Though not lauded by many as a classic, the 1974 version of Death Wish was a landmark film that remains shocking and provocative to this day, and influenced a countless number of imitators in the wake of its success.
A 1981 sequel was a vicious satire of those imitators, and a third film in 1985 was a hilarious parody. All three movies, directed by Michael Winner and starring Charles Bronson, were torn to shreds by critics. But they wrote the book on the revenge movie, and then slammed it shut it in anarchistic style (the fourth and fifth entries in the series can be safely ignored).
And here’s a 2018 remake written by Joe Carnahan (The Grey), directed by Eli Roth (Hostel), and starring Bruce Willis, all three of whom couldn’t be better suited to a project like this, about a peace-loving liberal who becomes a gun-toting right-wing vigilante after the brutal murder of his wife. It also couldn’t come out at a better time.
Except for one thing: the creators get this story so fundamentally wrong that it simply becomes another gutless revenge drama that says nothing about the society it portrays, and serves only as an insult to a classic series of films.
For a while, however, Death Wish 2018 at least keeps up appearances. The action has been amusingly transported from New York to Chicago – the new US capital of gun violence – and Paul Kersey (Willis) is a now a surgeon instead of an architect, which provides an interesting contrast. Kersey tends to a gang member who has shot a cop in an early scene that takes place offscreen because this movie can’t afford to challenge its audience.
Similarly, the murder of Kersey’s wife (Elisabeth Shue) and attempted murder of his daughter (Camila Morrone) also happen offscreen (compare that to the original, in one of the most unsettling attack scenes to feature in a major Hollywood film).
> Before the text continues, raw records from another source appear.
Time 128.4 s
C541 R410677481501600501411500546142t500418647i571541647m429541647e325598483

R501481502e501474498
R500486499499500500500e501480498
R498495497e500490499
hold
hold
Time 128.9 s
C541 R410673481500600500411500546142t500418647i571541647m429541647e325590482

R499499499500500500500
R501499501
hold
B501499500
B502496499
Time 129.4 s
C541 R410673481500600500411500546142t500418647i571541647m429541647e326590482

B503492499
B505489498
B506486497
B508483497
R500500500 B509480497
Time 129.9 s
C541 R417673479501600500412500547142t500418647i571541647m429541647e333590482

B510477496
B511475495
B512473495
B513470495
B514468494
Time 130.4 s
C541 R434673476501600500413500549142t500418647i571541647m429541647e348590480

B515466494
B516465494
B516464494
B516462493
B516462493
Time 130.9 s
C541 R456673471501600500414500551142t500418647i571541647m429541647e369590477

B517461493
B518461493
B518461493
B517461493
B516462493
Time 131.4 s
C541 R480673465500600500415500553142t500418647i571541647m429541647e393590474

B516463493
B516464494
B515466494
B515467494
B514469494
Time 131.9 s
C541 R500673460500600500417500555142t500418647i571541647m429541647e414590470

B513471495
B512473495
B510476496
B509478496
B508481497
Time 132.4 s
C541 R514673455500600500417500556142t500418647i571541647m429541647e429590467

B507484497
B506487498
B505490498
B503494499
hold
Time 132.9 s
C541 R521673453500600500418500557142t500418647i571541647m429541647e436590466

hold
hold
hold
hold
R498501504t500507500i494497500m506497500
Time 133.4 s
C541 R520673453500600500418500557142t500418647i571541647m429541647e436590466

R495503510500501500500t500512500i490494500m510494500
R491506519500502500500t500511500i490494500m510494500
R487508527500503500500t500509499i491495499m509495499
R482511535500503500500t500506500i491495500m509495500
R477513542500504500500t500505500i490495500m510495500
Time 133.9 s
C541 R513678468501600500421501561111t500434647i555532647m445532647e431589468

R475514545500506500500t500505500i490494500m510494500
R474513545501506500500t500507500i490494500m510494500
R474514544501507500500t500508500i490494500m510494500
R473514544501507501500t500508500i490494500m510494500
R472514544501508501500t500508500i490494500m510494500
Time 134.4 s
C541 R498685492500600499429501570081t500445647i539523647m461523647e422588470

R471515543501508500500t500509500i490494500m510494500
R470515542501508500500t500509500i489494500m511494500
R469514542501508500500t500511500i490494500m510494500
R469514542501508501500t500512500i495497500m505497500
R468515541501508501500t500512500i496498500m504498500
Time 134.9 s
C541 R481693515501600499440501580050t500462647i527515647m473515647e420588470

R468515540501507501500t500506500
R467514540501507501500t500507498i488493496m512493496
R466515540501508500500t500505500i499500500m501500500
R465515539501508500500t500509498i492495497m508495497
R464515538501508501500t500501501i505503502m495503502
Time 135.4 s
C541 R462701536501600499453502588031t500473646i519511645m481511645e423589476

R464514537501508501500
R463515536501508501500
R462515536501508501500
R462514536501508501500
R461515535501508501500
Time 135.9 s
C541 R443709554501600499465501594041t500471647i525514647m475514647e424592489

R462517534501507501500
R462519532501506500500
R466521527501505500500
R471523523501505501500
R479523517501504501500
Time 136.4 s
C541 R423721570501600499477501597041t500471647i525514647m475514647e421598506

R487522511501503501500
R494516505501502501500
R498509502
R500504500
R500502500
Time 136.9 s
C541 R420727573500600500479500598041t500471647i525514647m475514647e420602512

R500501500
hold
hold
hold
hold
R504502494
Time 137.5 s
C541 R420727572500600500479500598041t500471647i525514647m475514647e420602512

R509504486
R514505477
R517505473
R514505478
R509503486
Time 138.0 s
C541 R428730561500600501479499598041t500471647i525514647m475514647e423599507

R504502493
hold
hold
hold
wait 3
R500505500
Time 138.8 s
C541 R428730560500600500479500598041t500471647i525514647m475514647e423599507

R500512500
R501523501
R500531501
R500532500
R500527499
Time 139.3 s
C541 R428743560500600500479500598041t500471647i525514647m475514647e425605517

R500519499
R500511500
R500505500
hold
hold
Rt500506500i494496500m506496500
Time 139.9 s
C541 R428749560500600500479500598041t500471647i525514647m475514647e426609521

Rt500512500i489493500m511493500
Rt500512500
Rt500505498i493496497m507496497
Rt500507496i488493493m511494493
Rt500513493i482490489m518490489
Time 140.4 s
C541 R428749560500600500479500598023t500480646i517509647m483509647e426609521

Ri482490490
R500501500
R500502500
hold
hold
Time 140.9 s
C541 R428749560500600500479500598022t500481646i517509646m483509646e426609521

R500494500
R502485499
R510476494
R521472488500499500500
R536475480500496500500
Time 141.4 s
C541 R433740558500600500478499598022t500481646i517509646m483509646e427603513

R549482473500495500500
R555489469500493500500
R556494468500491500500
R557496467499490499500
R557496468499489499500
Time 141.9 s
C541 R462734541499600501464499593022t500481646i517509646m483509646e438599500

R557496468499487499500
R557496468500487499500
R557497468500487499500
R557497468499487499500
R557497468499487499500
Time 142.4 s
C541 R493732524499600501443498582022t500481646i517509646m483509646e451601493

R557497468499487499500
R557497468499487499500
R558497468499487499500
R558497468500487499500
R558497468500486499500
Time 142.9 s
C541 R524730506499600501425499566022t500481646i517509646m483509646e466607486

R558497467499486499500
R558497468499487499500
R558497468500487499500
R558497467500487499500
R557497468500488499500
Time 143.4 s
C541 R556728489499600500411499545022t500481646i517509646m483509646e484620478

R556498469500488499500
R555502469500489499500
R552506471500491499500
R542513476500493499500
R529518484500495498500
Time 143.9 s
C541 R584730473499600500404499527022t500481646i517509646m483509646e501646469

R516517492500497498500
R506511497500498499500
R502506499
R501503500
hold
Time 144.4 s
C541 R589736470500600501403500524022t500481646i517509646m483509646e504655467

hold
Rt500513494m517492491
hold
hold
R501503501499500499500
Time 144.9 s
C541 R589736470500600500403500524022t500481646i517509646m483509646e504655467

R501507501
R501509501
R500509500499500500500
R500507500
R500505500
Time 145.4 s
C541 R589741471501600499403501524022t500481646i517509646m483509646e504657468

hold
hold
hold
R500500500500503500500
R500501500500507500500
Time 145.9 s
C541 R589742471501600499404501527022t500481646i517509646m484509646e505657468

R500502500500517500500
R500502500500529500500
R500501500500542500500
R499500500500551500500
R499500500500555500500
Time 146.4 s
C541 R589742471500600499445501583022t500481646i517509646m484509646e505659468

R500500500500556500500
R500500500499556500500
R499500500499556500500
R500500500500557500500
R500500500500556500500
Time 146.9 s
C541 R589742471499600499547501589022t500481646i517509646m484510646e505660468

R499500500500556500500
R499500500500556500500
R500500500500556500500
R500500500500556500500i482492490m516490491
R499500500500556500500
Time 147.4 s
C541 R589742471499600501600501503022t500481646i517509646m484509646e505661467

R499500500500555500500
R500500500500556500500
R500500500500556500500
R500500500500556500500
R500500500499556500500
The daughter is neither raped nor subjected to further trauma (she cannot even recall the attack) but instead slips into a coma for reasons of plot convenience.
This allows Kersey to dawn a hoodie and go full vigilante in all of two scenes, shooting up carjackers and drug dealers and inspiring real-life morning radio DJs like Mancow (who might have the most dialogue of anyone in this movie) to inanely ponder whether vigilante justice is good or bad so the audience doesn’t have to.
We’re halfway through this Death Wish, and it’s a dumb but serviceable update. Especially dumb because of scenes like this: the movie needs to get an untraceable gun in Kersey’s hands, but instead of a lengthy subplot like in the original, here a gangbanger conveniently drops a glock on the floor while bleeding out on Kersey’s operating table. Uh-huh.
And then, the filmmakers lose the plot.
The original Death Wish, the classic revenge movie that influenced all others, is in fact not a revenge movie. Despite all the vigilantism, Paul Kersey never finds or even looks for those responsible for the destruction of his family. He’s a broken man lashing out at a society that has failed him, and revenge would only justify his vigilante actions.
But Carnahan and Roth, displaying no understanding of this fundamental story, see fit to fix what ain’t wrong. And not only that: they use the same exact unbelievable contrivance they used earlier to give Kersey the gun.
Because guess who’s next up on Kersey’s operating table? Yes, it’s the gangbanger responsible for the destruction of Kersey’s family, still wearing his stolen watch.
And the rest of the film becomes a slick, brainless revenge movie like all the others. For most this will be acceptable disposable entertainment, and it’s not exactly poorly made. But for fans of the original, or anyone looking for some fleeting thought in their violent revenge drama, this is the absolute pits.
Author Brian Garfield, who wrote the original novel Death Wish was based on, was reportedly so unhappy with the original film that he was inspired to write a sequel (Death Sentence, which was ‘adapted’ into a totally unrelated movie starring Kevin Bacon years later).
I’d love to hear what he thinks of this new movie, which plasters his name across the end credits as if it were a more accurate version of novel rather than just another vapid remake of the earlier film (hint: it isn’t).